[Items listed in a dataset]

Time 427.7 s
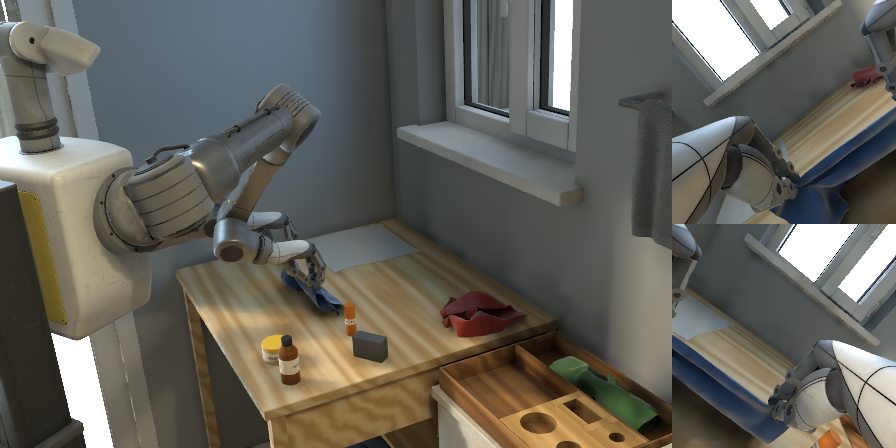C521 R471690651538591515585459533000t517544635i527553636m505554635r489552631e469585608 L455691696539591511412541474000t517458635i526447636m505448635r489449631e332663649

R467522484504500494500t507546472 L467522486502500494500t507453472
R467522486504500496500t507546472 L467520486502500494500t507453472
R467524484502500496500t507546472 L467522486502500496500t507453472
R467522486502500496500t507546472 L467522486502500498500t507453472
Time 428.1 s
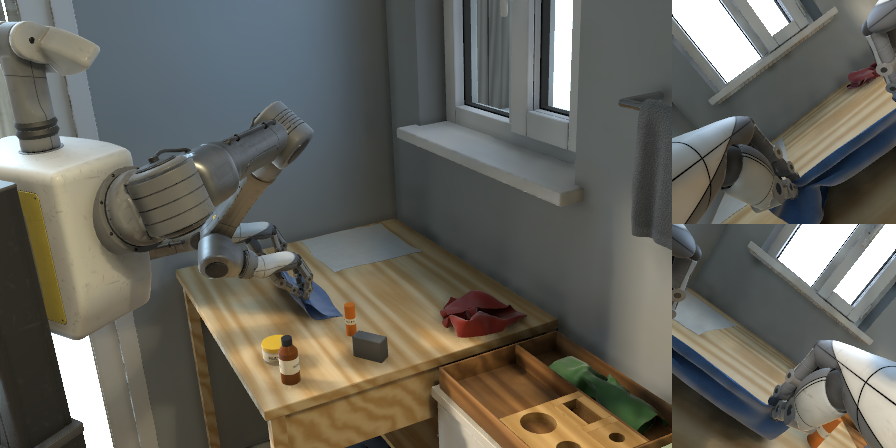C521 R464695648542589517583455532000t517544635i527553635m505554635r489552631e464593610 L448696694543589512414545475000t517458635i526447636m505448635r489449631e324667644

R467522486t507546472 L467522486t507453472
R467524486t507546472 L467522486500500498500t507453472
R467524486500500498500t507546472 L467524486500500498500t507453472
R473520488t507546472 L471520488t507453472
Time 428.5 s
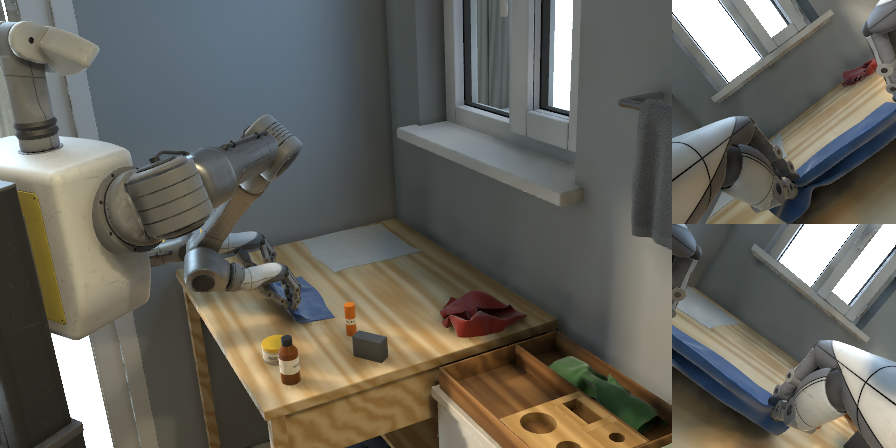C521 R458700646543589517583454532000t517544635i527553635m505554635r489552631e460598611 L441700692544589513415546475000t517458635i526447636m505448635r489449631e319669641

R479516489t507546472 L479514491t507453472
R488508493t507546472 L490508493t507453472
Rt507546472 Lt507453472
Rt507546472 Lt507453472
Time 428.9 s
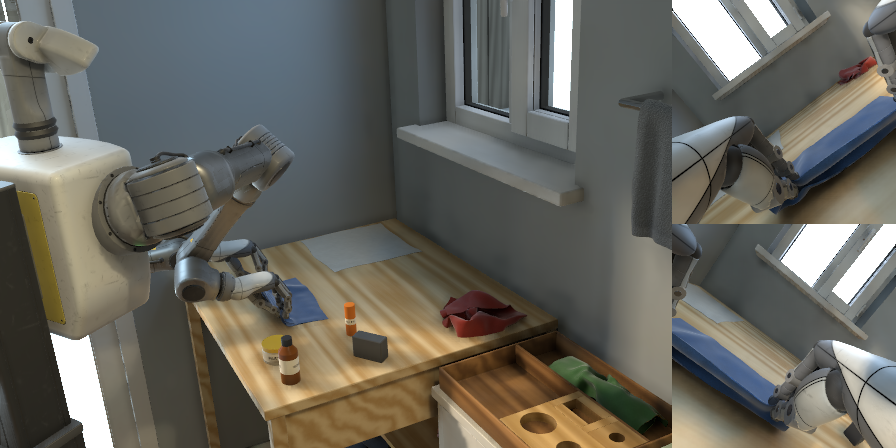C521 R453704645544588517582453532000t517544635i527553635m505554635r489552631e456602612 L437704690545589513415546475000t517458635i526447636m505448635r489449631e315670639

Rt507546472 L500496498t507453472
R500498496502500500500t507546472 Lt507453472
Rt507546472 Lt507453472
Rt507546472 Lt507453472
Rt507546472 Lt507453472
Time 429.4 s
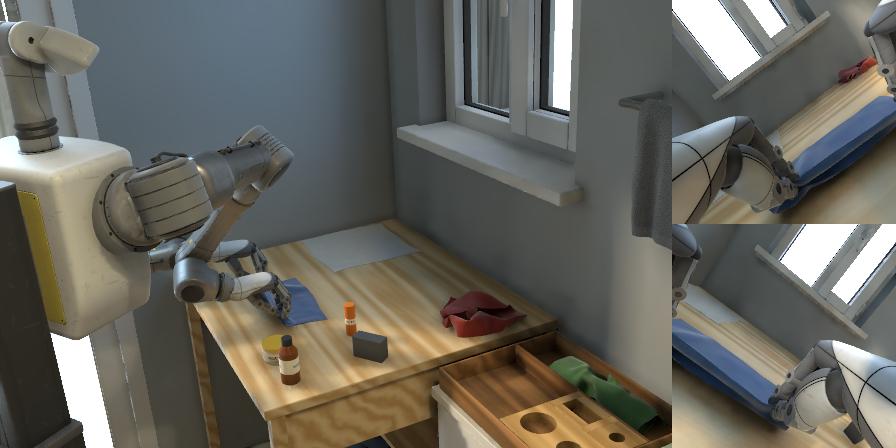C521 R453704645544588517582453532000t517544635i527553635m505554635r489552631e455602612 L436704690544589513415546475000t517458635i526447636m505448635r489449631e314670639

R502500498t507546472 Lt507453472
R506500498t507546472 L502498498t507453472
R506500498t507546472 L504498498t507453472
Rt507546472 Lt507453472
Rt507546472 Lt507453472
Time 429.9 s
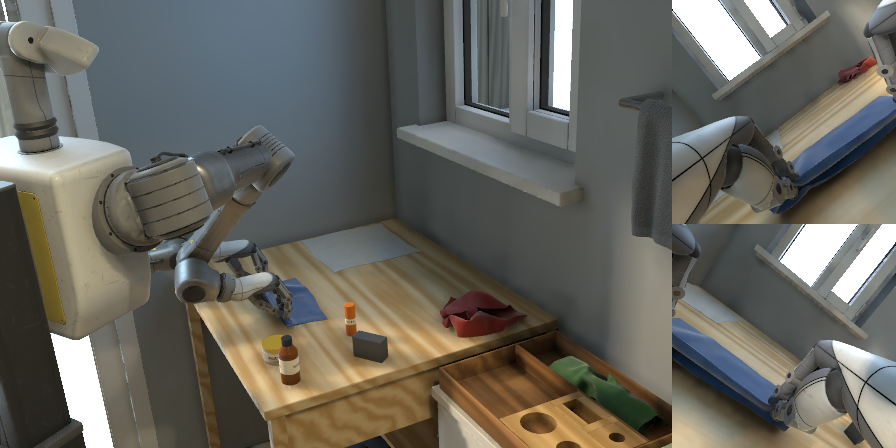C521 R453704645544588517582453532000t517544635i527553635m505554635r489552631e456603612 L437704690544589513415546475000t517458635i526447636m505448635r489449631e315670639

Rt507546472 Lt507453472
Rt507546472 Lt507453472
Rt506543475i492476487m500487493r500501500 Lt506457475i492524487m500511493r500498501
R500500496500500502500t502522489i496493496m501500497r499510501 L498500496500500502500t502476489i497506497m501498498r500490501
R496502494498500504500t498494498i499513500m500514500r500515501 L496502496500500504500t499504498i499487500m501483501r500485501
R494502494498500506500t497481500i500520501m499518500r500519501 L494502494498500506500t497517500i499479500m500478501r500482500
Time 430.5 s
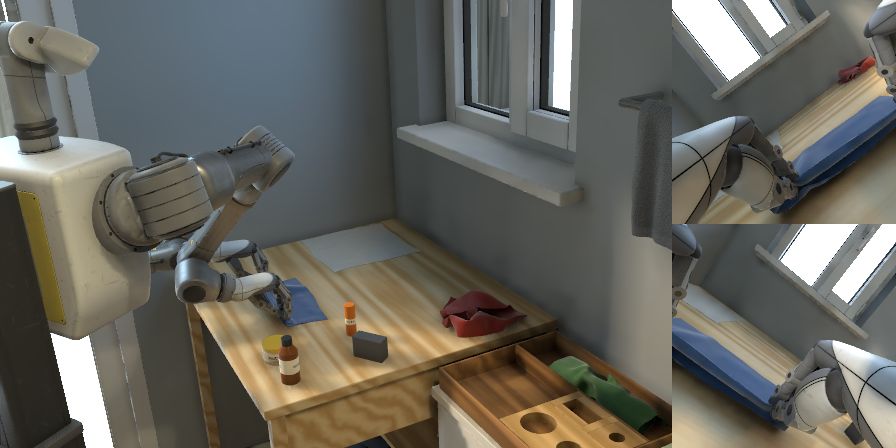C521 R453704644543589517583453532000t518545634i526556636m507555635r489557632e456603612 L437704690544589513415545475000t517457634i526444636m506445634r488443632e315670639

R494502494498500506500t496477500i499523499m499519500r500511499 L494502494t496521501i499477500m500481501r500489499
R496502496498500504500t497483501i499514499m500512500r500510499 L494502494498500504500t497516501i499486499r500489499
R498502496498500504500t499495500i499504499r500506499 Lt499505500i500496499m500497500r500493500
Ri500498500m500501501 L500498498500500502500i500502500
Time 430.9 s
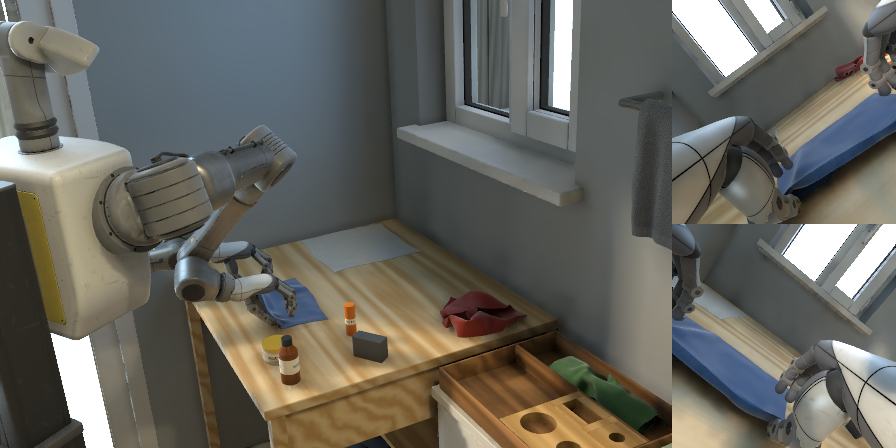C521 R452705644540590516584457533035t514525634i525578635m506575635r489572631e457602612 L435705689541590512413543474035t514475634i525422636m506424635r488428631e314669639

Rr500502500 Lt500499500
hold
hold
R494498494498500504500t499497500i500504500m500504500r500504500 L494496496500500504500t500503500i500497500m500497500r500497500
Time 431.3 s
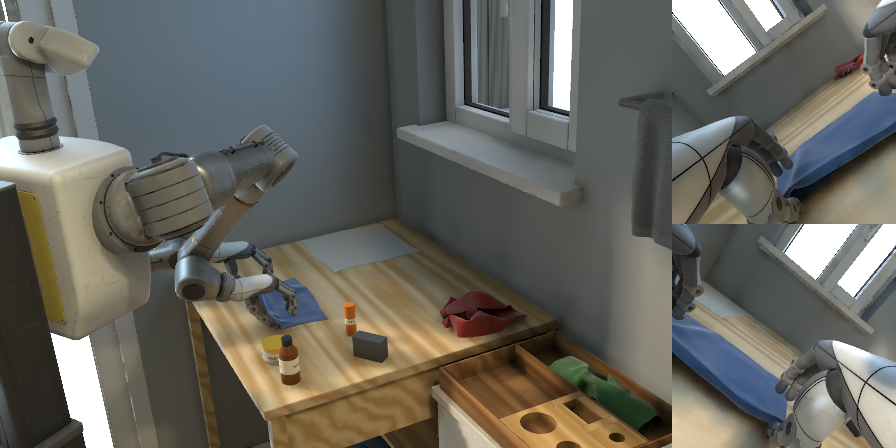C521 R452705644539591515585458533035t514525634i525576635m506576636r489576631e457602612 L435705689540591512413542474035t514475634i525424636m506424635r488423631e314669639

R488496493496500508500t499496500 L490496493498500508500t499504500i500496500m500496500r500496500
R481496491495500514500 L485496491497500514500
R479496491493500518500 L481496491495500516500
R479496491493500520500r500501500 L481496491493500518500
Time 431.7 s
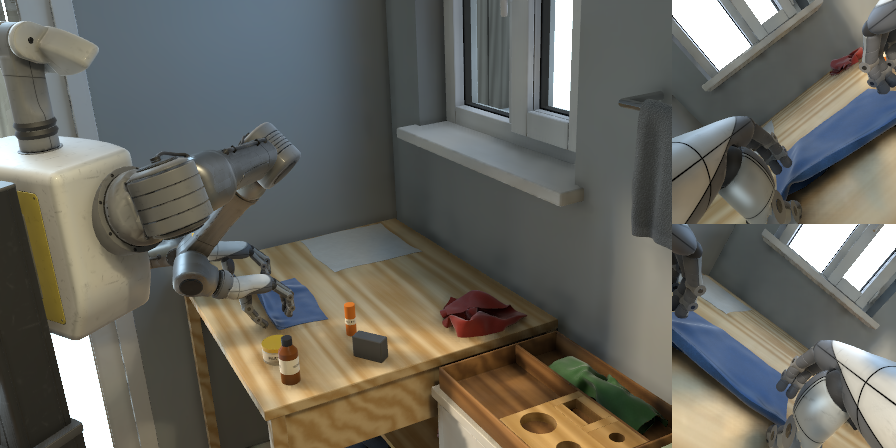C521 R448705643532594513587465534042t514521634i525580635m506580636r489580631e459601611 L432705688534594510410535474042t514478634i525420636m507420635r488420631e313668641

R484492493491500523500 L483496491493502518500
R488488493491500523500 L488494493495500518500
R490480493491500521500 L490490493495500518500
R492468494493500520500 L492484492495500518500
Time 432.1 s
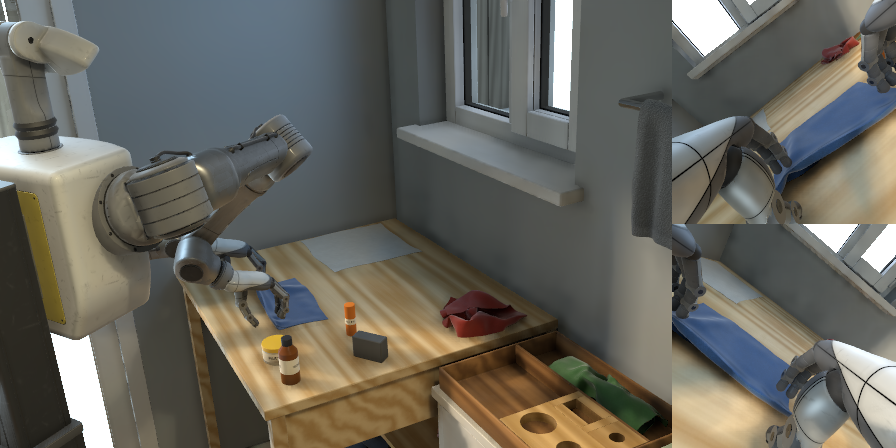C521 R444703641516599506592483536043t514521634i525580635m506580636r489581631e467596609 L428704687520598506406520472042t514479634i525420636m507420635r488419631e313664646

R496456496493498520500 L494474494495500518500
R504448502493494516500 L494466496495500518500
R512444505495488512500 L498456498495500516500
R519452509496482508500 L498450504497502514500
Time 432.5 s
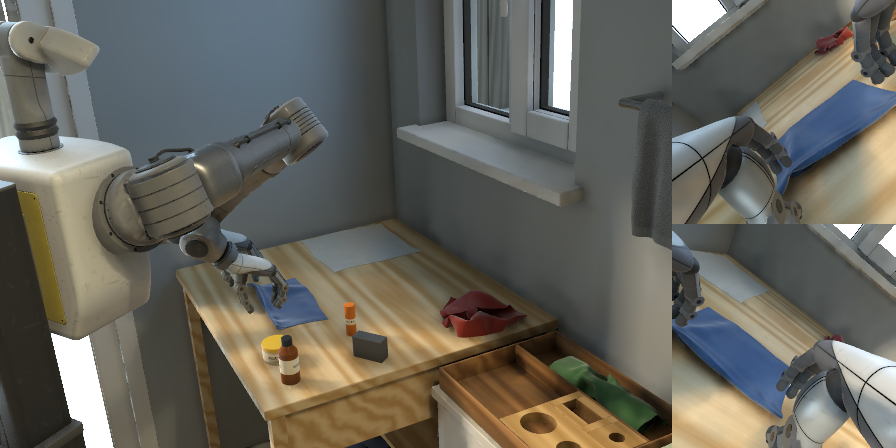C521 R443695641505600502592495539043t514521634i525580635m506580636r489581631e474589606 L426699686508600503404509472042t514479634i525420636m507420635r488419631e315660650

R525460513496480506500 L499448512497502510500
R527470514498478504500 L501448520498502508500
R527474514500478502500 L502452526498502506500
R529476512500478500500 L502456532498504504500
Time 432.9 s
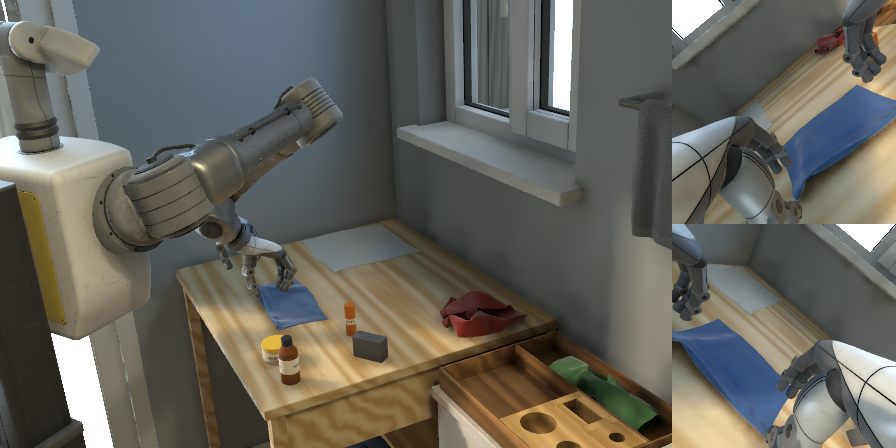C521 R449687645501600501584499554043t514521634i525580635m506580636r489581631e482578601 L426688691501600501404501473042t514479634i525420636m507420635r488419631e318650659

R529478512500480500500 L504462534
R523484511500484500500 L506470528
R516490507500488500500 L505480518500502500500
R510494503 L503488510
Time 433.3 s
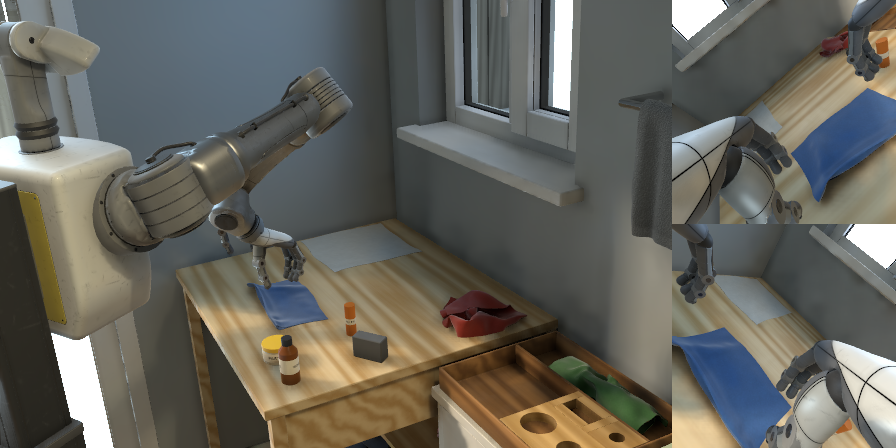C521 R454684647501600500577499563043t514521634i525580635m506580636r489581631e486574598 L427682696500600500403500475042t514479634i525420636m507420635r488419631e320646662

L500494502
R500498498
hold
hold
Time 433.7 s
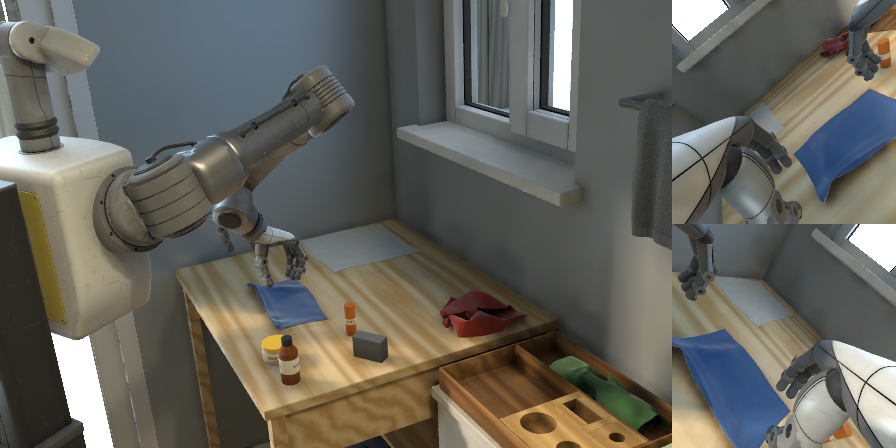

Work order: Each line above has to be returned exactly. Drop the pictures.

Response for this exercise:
Time 427.7 s
C521 R471690651538591515585459533000t517544635i527553636m505554635r489552631e469585608 L455691696539591511412541474000t517458635i526447636m505448635r489449631e332663649

R467522484504500494500t507546472 L467522486502500494500t507453472
R467522486504500496500t507546472 L467520486502500494500t507453472
R467524484502500496500t507546472 L467522486502500496500t507453472
R467522486502500496500t507546472 L467522486502500498500t507453472
Time 428.1 s
C521 R464695648542589517583455532000t517544635i527553635m505554635r489552631e464593610 L448696694543589512414545475000t517458635i526447636m505448635r489449631e324667644

R467522486t507546472 L467522486t507453472
R467524486t507546472 L467522486500500498500t507453472
R467524486500500498500t507546472 L467524486500500498500t507453472
R473520488t507546472 L471520488t507453472
Time 428.5 s
C521 R458700646543589517583454532000t517544635i527553635m505554635r489552631e460598611 L441700692544589513415546475000t517458635i526447636m505448635r489449631e319669641

R479516489t507546472 L479514491t507453472
R488508493t507546472 L490508493t507453472
Rt507546472 Lt507453472
Rt507546472 Lt507453472
Time 428.9 s
C521 R453704645544588517582453532000t517544635i527553635m505554635r489552631e456602612 L437704690545589513415546475000t517458635i526447636m505448635r489449631e315670639

Rt507546472 L500496498t507453472
R500498496502500500500t507546472 Lt507453472
Rt507546472 Lt507453472
Rt507546472 Lt507453472
Rt507546472 Lt507453472
Time 429.4 s
C521 R453704645544588517582453532000t517544635i527553635m505554635r489552631e455602612 L436704690544589513415546475000t517458635i526447636m505448635r489449631e314670639

R502500498t507546472 Lt507453472
R506500498t507546472 L502498498t507453472
R506500498t507546472 L504498498t507453472
Rt507546472 Lt507453472
Rt507546472 Lt507453472
Time 429.9 s
C521 R453704645544588517582453532000t517544635i527553635m505554635r489552631e456603612 L437704690544589513415546475000t517458635i526447636m505448635r489449631e315670639

Rt507546472 Lt507453472
Rt507546472 Lt507453472
Rt506543475i492476487m500487493r500501500 Lt506457475i492524487m500511493r500498501
R500500496500500502500t502522489i496493496m501500497r499510501 L498500496500500502500t502476489i497506497m501498498r500490501
R496502494498500504500t498494498i499513500m500514500r500515501 L496502496500500504500t499504498i499487500m501483501r500485501
R494502494498500506500t497481500i500520501m499518500r500519501 L494502494498500506500t497517500i499479500m500478501r500482500
Time 430.5 s
C521 R453704644543589517583453532000t518545634i526556636m507555635r489557632e456603612 L437704690544589513415545475000t517457634i526444636m506445634r488443632e315670639

R494502494498500506500t496477500i499523499m499519500r500511499 L494502494t496521501i499477500m500481501r500489499
R496502496498500504500t497483501i499514499m500512500r500510499 L494502494498500504500t497516501i499486499r500489499
R498502496498500504500t499495500i499504499r500506499 Lt499505500i500496499m500497500r500493500
Ri500498500m500501501 L500498498500500502500i500502500
Time 430.9 s
C521 R452705644540590516584457533035t514525634i525578635m506575635r489572631e457602612 L435705689541590512413543474035t514475634i525422636m506424635r488428631e314669639

Rr500502500 Lt500499500
hold
hold
R494498494498500504500t499497500i500504500m500504500r500504500 L494496496500500504500t500503500i500497500m500497500r500497500
Time 431.3 s
C521 R452705644539591515585458533035t514525634i525576635m506576636r489576631e457602612 L435705689540591512413542474035t514475634i525424636m506424635r488423631e314669639

R488496493496500508500t499496500 L490496493498500508500t499504500i500496500m500496500r500496500
R481496491495500514500 L485496491497500514500
R479496491493500518500 L481496491495500516500
R479496491493500520500r500501500 L481496491493500518500
Time 431.7 s
C521 R448705643532594513587465534042t514521634i525580635m506580636r489580631e459601611 L432705688534594510410535474042t514478634i525420636m507420635r488420631e313668641

R484492493491500523500 L483496491493502518500
R488488493491500523500 L488494493495500518500
R490480493491500521500 L490490493495500518500
R492468494493500520500 L492484492495500518500
Time 432.1 s
C521 R444703641516599506592483536043t514521634i525580635m506580636r489581631e467596609 L428704687520598506406520472042t514479634i525420636m507420635r488419631e313664646

R496456496493498520500 L494474494495500518500
R504448502493494516500 L494466496495500518500
R512444505495488512500 L498456498495500516500
R519452509496482508500 L498450504497502514500
Time 432.5 s
C521 R443695641505600502592495539043t514521634i525580635m506580636r489581631e474589606 L426699686508600503404509472042t514479634i525420636m507420635r488419631e315660650

R525460513496480506500 L499448512497502510500
R527470514498478504500 L501448520498502508500
R527474514500478502500 L502452526498502506500
R529476512500478500500 L502456532498504504500
Time 432.9 s
C521 R449687645501600501584499554043t514521634i525580635m506580636r489581631e482578601 L426688691501600501404501473042t514479634i525420636m507420635r488419631e318650659

R529478512500480500500 L504462534
R523484511500484500500 L506470528
R516490507500488500500 L505480518500502500500
R510494503 L503488510
Time 433.3 s
C521 R454684647501600500577499563043t514521634i525580635m506580636r489581631e486574598 L427682696500600500403500475042t514479634i525420636m507420635r488419631e320646662

L500494502
R500498498
hold
hold
Time 433.7 s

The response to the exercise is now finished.